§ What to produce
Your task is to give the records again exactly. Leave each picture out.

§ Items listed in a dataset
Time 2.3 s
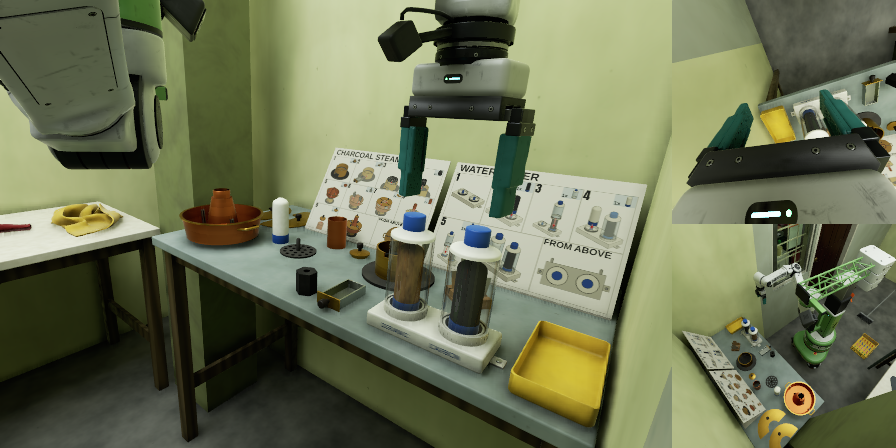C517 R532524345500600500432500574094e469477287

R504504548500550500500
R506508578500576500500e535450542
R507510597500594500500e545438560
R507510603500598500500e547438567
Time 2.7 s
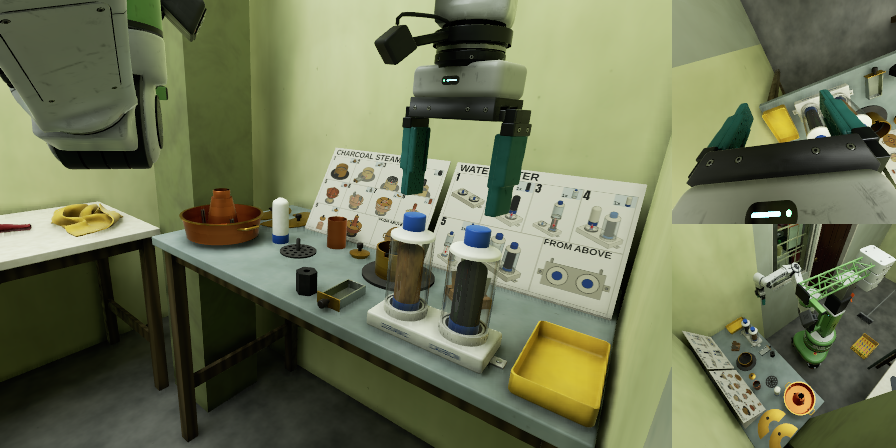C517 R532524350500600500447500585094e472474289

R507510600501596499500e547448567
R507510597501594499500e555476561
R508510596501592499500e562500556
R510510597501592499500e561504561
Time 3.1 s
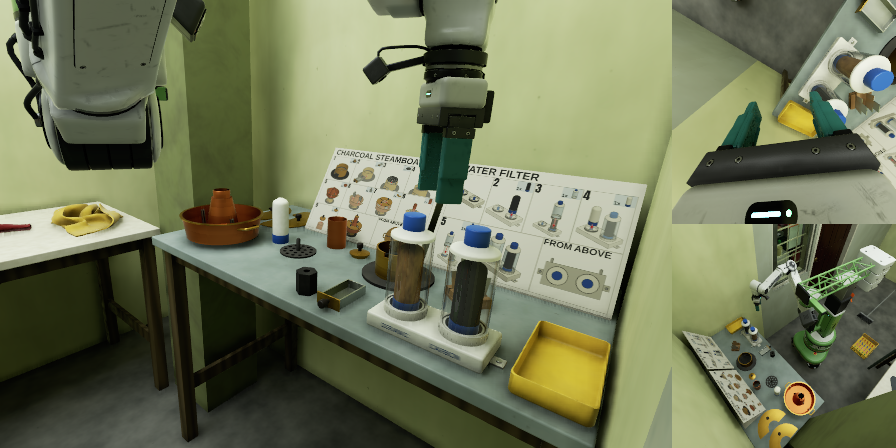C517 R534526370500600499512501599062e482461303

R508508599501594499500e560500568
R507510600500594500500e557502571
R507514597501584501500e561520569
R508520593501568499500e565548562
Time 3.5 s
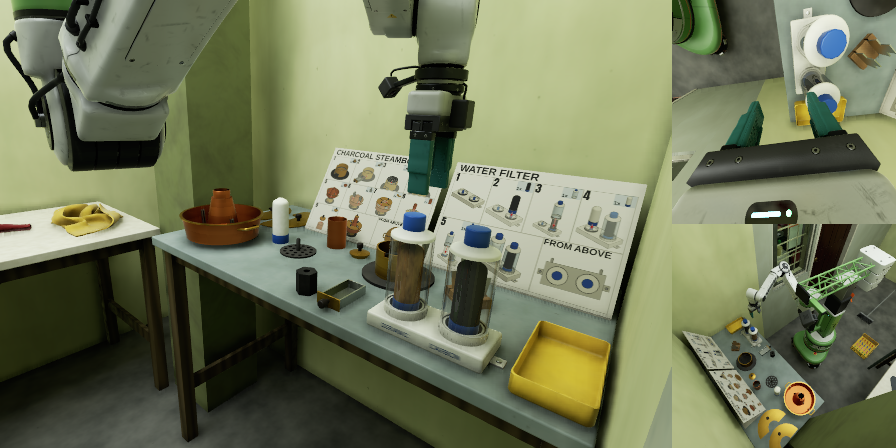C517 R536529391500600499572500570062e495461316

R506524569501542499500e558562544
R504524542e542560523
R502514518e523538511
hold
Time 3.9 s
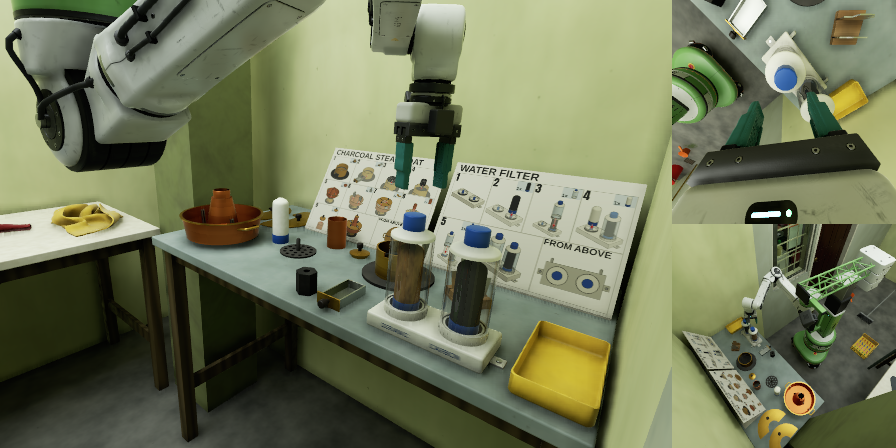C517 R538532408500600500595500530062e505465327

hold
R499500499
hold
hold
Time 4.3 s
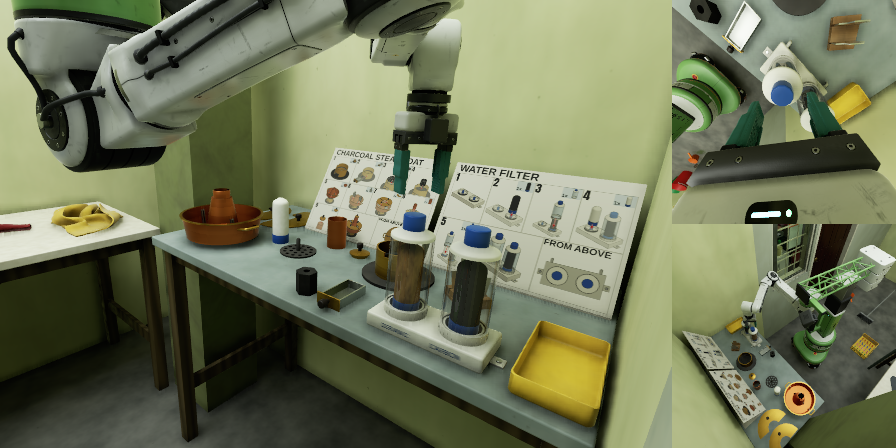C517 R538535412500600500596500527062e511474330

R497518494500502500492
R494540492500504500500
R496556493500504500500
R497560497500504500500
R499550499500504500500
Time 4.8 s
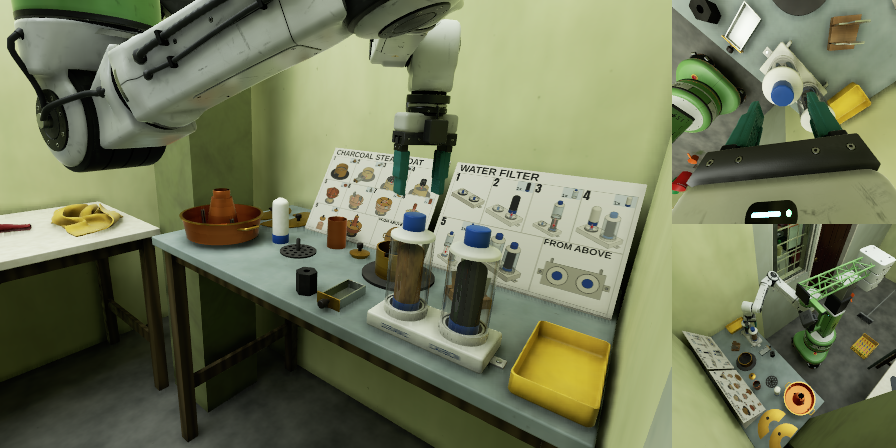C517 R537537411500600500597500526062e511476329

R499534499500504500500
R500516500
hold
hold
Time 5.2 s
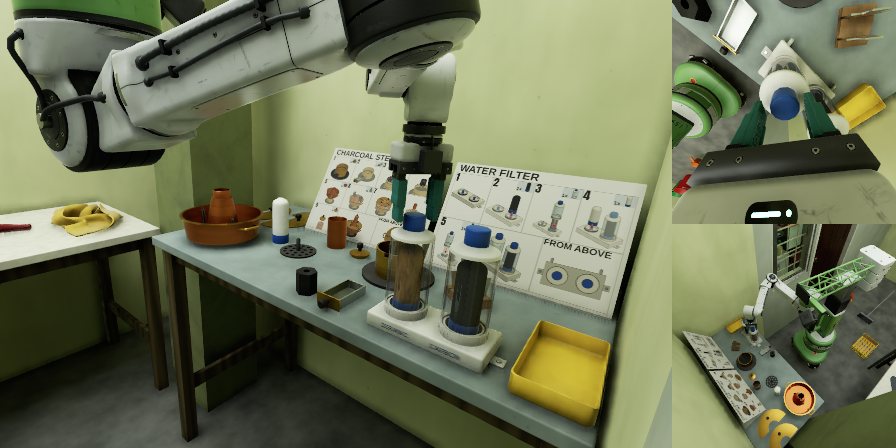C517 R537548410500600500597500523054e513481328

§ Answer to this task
Time 2.3 s
C517 R532524345500600500432500574094e469477287

R504504548500550500500
R506508578500576500500e535450542
R507510597500594500500e545438560
R507510603500598500500e547438567
Time 2.7 s
C517 R532524350500600500447500585094e472474289

R507510600501596499500e547448567
R507510597501594499500e555476561
R508510596501592499500e562500556
R510510597501592499500e561504561
Time 3.1 s
C517 R534526370500600499512501599062e482461303

R508508599501594499500e560500568
R507510600500594500500e557502571
R507514597501584501500e561520569
R508520593501568499500e565548562
Time 3.5 s
C517 R536529391500600499572500570062e495461316

R506524569501542499500e558562544
R504524542e542560523
R502514518e523538511
hold
Time 3.9 s
C517 R538532408500600500595500530062e505465327

hold
R499500499
hold
hold
Time 4.3 s
C517 R538535412500600500596500527062e511474330

R497518494500502500492
R494540492500504500500
R496556493500504500500
R497560497500504500500
R499550499500504500500
Time 4.8 s
C517 R537537411500600500597500526062e511476329

R499534499500504500500
R500516500
hold
hold
Time 5.2 s
C517 R537548410500600500597500523054e513481328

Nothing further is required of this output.